The shape is always the same: warm once, snapshot, fork per candidate, run, score on a real signal (here an exit code, not the model's opinion of its own work), keep the winner, delete the rest. Because the losers barely diverged, deleting them reclaims almost nothing — copy-on-write already made them nearly free to exist. That's the property that makes N a knob you can actually turn up.

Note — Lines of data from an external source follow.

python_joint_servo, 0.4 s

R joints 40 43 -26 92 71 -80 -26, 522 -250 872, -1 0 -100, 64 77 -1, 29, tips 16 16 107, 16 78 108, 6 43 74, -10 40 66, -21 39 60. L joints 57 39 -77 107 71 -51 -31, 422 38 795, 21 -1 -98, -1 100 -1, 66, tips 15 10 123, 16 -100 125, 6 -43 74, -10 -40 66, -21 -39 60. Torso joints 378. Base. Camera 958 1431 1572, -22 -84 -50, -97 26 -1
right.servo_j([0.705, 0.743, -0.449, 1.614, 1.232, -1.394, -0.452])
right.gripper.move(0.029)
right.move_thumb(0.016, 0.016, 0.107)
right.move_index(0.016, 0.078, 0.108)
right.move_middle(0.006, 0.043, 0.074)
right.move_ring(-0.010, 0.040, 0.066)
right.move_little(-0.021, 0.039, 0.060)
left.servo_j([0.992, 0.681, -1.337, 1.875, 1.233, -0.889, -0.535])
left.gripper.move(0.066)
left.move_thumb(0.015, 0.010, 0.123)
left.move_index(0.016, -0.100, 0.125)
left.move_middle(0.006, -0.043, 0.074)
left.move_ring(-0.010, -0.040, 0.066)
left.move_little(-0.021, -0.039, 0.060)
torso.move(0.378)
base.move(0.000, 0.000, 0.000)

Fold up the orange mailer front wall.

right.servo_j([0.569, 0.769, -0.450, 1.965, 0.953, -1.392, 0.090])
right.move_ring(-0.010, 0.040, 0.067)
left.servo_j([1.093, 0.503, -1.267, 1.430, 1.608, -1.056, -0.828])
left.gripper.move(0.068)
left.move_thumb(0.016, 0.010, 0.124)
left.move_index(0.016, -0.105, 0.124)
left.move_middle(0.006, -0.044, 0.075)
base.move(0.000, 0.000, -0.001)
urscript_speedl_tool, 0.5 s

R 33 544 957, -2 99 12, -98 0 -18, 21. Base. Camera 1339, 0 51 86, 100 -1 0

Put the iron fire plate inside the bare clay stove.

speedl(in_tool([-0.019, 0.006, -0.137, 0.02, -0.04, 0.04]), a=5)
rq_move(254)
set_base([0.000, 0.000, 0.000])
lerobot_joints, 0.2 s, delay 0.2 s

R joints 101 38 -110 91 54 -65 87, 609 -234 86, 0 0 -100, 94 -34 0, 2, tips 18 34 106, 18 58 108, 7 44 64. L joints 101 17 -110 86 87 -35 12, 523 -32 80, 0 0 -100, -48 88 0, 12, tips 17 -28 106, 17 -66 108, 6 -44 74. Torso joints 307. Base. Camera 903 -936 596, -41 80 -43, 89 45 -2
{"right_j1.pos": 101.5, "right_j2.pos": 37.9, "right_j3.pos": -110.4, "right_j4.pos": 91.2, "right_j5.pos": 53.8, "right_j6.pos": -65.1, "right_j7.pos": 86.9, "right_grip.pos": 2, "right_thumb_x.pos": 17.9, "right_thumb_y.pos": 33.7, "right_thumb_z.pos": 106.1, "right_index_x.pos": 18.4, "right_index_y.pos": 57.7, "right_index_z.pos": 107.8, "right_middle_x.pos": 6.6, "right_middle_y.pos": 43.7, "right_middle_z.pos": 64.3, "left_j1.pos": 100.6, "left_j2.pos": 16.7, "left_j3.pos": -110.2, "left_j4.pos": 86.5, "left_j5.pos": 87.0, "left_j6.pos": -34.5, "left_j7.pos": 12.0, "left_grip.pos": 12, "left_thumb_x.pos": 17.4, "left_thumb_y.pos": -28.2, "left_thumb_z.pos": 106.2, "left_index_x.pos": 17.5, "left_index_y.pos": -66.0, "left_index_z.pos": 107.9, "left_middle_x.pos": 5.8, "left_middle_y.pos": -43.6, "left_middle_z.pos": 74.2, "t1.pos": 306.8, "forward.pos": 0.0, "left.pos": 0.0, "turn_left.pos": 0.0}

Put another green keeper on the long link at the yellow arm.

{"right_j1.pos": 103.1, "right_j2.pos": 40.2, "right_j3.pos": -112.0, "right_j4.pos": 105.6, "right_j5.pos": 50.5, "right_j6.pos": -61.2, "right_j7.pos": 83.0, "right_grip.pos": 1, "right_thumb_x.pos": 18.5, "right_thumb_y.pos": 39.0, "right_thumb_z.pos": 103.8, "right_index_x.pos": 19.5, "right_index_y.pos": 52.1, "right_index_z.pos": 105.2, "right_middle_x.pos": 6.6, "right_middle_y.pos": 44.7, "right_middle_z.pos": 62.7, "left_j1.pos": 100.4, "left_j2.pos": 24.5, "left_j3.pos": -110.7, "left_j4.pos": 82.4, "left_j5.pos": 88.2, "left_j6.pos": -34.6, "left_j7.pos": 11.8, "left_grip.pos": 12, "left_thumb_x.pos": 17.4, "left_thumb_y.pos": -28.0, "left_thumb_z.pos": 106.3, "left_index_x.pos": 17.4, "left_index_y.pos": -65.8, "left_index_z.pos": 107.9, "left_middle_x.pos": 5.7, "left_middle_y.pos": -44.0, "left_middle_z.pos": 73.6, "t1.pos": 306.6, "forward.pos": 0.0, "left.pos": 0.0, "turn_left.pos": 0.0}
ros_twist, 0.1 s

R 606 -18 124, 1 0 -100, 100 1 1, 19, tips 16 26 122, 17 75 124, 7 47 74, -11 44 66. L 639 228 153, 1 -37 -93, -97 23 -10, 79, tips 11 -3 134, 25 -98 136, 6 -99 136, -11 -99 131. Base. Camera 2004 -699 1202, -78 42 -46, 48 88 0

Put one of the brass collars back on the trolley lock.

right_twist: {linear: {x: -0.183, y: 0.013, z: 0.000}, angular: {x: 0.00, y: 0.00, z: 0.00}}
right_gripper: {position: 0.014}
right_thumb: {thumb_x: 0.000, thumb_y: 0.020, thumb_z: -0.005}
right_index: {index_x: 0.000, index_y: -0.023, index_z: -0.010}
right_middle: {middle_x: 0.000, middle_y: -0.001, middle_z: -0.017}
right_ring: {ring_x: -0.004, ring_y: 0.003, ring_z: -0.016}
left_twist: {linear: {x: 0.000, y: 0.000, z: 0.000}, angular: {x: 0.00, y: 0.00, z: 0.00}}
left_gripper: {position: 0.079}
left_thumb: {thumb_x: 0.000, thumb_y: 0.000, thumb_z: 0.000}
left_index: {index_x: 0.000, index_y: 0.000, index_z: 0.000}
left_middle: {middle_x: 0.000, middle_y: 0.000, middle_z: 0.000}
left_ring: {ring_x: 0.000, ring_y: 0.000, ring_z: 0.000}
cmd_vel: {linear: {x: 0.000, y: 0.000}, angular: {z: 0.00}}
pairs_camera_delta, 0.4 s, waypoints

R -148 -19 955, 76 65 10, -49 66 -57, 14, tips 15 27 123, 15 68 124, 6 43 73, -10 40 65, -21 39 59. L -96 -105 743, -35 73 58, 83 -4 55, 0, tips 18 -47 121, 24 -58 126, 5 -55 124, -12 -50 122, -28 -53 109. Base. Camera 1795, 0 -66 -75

Fork clones the machine, not the outside world. If a branch sends an email, charges a card, or writes to a shared external database, every branch does it — you'll deliver five emails and keep one fix. Score branches on in-VM signals (tests, builds, local checks), and make outside side effects the job of the winner only, after you've picked it.

Deeper: the fork tree

Best-of-N is one level deep — fork, score, pick. But nothing stops a child from being a parent. Each fork is a full sandbox you can snapshot and fork again, and PandaStack tracks the parent-child relationships in its database, so what you actually get is a tree. That's what makes it a genuine tree-of-thought search rather than a flat batch: expand the most promising branch, fork it into its own children, prune the ones that stop looking good, and keep going down the line that's working.

  1. Root: the warm environment after setup — repo cloned, deps installed, tests currently red.
  2. Level 1: fork into a handful of high-level strategies (fix the auth layer, fix the caller, fix the schema). Run a cheap check on each; prune the obviously-broken ones immediately.
  3. Level 2: take the surviving strategy and fork it into concrete variants (three ways to implement the chosen fix). Run the full suite on each.
  4. Keep the green leaf; every other node in the tree gets deleted. The path from root to that leaf is your solution, and copy-on-write meant the whole tree cost roughly one environment plus everyone's small deltas.

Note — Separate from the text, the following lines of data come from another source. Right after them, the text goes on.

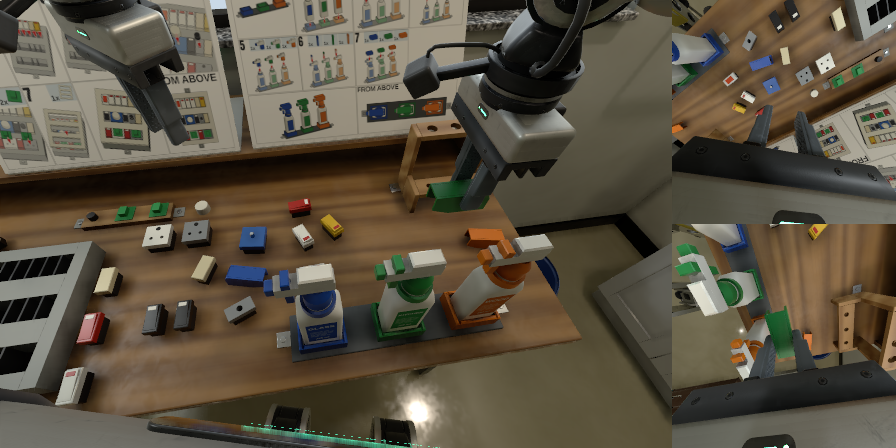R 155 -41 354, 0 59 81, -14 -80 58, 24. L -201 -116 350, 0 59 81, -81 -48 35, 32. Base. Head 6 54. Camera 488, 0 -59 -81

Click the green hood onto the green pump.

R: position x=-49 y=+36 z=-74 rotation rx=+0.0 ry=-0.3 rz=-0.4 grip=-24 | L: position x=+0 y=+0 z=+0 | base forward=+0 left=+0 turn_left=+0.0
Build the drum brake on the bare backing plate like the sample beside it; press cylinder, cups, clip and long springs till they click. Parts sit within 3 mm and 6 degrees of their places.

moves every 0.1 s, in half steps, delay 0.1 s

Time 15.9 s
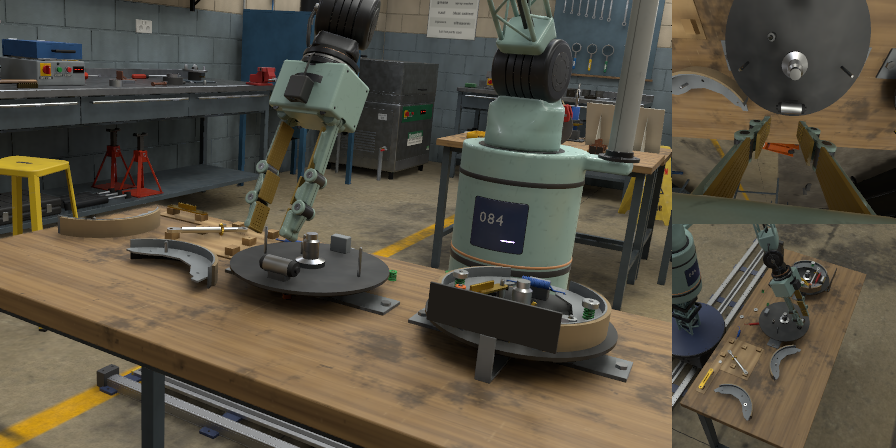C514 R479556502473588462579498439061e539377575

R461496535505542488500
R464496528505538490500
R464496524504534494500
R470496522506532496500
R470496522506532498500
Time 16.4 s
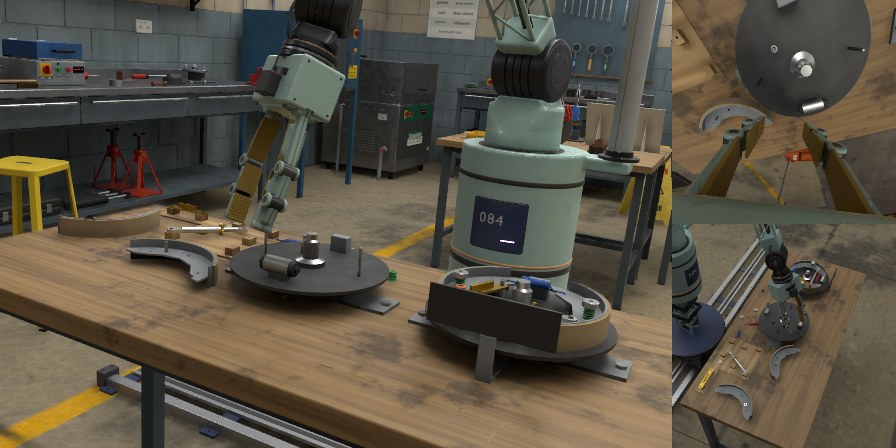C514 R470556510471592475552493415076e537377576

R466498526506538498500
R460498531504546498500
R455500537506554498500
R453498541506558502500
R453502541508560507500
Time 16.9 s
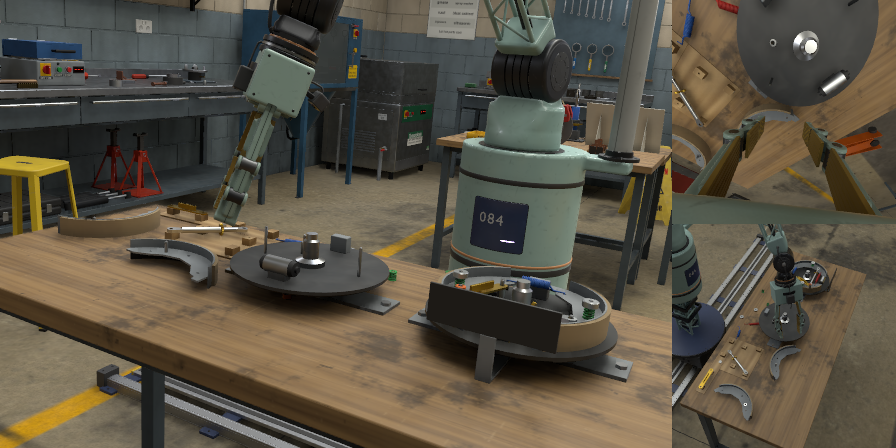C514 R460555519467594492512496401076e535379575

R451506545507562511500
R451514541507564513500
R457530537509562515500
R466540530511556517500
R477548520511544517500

Because you snapshot before each branch point, every node is a known-good resume point. If a whole subtree turns out to be a dead end, you don't unwind anything — you just abandon it and re-expand a different node from its own snapshot. This is version-control branching applied to a live, executing machine: cheap branches, cheap merges-by-selection, and history you can walk back up.

Forking shares unmodified state — it does not isolate you from the parent's bugs. If the parent is wedged or mid-failure when you fork, every child inherits that exact wedged state and you've parallelized a broken starting point. Branch from a clean checkpoint, and take a fresh snapshot right before fanning out if you want a guaranteed-good root.

When fork-and-explore beats single-path-with-retries

Fork-and-explore is not free complexity you should sprinkle everywhere. It earns its keep when three things are true: setup is expensive relative to each attempt, you have a cheap and honest way to score an outcome, and the attempts are genuinely independent (trying OAuth doesn't teach you anything about trying JWT). When those hold, exploring in parallel dominates retrying in series — you get wall-clock latency close to a single attempt instead of N attempts back to back, and you get the best of N instead of the first that limps past.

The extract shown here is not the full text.